Zapaść przedsiębiorstw
– Dramatyczna sytuacja finansowa, w jakiej znalazły się przedsiębiorstwa wodociągowo- kanalizacyjne, będące częścią infrastruktury krytycznej, świadczące usługi o charakterze strategicznym dla obywateli oraz brak dialogu ze strony Wód Polskich zmuszają nas do podjęcia drastycznych działań – czytamy w oświadczeniu wystosowanym przez Zbigniewa Lisonia i Ryszarda Więcka z Komisji Zakładowej NSZZ „Solidarność” przy Wodkan PWiK S.A.

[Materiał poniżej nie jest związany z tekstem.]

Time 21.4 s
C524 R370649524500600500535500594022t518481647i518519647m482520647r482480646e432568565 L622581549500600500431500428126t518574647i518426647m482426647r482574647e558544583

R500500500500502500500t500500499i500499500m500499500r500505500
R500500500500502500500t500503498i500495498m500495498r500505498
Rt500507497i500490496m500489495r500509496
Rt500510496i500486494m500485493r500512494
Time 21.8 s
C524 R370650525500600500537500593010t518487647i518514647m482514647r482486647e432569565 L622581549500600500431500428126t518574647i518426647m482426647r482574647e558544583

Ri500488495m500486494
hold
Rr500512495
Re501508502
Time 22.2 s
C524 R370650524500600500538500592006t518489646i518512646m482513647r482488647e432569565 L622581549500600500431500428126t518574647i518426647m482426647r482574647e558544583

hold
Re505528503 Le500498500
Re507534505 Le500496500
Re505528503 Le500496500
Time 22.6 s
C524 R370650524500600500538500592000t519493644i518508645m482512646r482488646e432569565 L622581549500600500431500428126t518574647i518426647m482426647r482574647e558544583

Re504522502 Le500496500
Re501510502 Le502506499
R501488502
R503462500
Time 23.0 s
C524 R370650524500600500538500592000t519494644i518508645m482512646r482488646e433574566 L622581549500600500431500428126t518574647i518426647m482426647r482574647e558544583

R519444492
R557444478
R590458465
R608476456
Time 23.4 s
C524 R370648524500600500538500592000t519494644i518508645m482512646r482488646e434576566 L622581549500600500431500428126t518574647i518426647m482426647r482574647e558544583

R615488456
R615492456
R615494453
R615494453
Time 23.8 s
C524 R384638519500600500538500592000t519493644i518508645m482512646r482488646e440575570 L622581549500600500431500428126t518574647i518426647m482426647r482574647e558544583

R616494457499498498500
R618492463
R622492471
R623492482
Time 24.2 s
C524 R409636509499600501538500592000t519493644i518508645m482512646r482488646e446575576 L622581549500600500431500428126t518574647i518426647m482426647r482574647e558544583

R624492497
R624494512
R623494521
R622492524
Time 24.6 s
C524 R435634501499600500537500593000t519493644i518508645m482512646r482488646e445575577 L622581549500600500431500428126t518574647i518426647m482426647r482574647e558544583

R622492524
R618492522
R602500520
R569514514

Branża wod-kan. jako jedyna została pozbawiona możliwości waloryzacji swych kosztów w obecnej sytuacji gospodarczej kraju. Przedsiębiorstwa wod-kan nie zostały włączone do grupy podmiotów wrażliwych, objętych szczególną ochroną, w myśl projektu ustawy o szczególnym wsparciu odbiorców wrażliwych oraz jednostek samorządu terytorialnego. Tym samym znalazły się w zapaści finansowej, nie tylko z uwagi na olbrzymi wzrost inflacji, ale także drastyczny wzrost cen zakupu materiałów eksploatacyjnych, gazu, a przede wszystkim energii elektrycznej.
Ostrowskie konkrety
Sytuacja ta może w najbliższym czasie doprowadzić przedsiębiorstwa zajmujące się dystrybucją wody i odbiorem ścieków do utraty płynności finansowej. W konsekwencji brak środków obrotowych może spowodować nie tylko problemy remontowe i inwestycyjne, ale co szczególnie mocno akcentują związkowcy, dokuczliwe dla odbiorców obniżenie niezawodności i jakości usług. W oświadczeniu wydanym wraz z rozpoczęciem protestu czytamy:
„W tej sytuacji możemy w najbliższych miesiącach spodziewać się zwolnień pracowników i pogorszenia warunków pracy i płacy oraz znacznego pogorszenia poziomu świadczonych usług:
– ograniczenia inwestycji (nie będzie rozbudowy sieci wod-kan), bez względu na to czy mówimy o 20 metrach czy 300 metrach rury;
– utraty wyspecjalizowanej kadry zatrudnionej w branży – ludzie zaczną odchodzić tam, gdzie wyższe pensje i szansa na podwyżkę;
– niższego ciśnienia wody w kranach wynikającego np. z ograniczenia zużycia energii elektrycznej;
– przerwy w dostawach wody (jak wyżej);
– wydłużonego czasu usuwania wszelkich awarii (do kilku dni);
– ryzyka zanieczyszczenia środowiska (przez gorszą pracę oczyszczalni ścieków);
– utraty płynności finansowej;
– upadłości firm wodociągowych”.
Związkowcy tłumaczą, że pogorszenie jakości wody pitnej, awarie sieci wodociągowo-kanalizacyjnych, zwolnienia pracowników w spółkach, czy wreszcie ich upadłość, to możliwe w bardzo niedalekiej przyszłości skutki działań PGW Wody Polskie.
Zgodnie z ustawą
– Domagamy się prac i dialogu nad szybkim i opartym na przepisach prawa odblokowaniu procedury zmiany taryf zgodnie z ustawą o zbiorowym zaopatrzeniu w wodę i zbiorowym odprowadzaniu ścieków oraz nad procedowaniem wniosków o nowe taryfy, które uwzględniać będą uzasadnione koszty zgodnie z art. 24j. tej ustawy. Brak pomocy ze strony Wód Polskich grozi ogromnymi i coraz bardziej realnymi konsekwencjami w postaci zagrożenia w dostawie i jakości wody oraz odbiorze ścieków na rzecz mieszkańców. Nie odpuścimy, dopóki Wody Polskie nie podejmą działań w kierunku złagodzenia skutków zapaści finansowej branży wod-kan – czytamy w oświadczeniu przedstawicieli NSZZ Solidarność.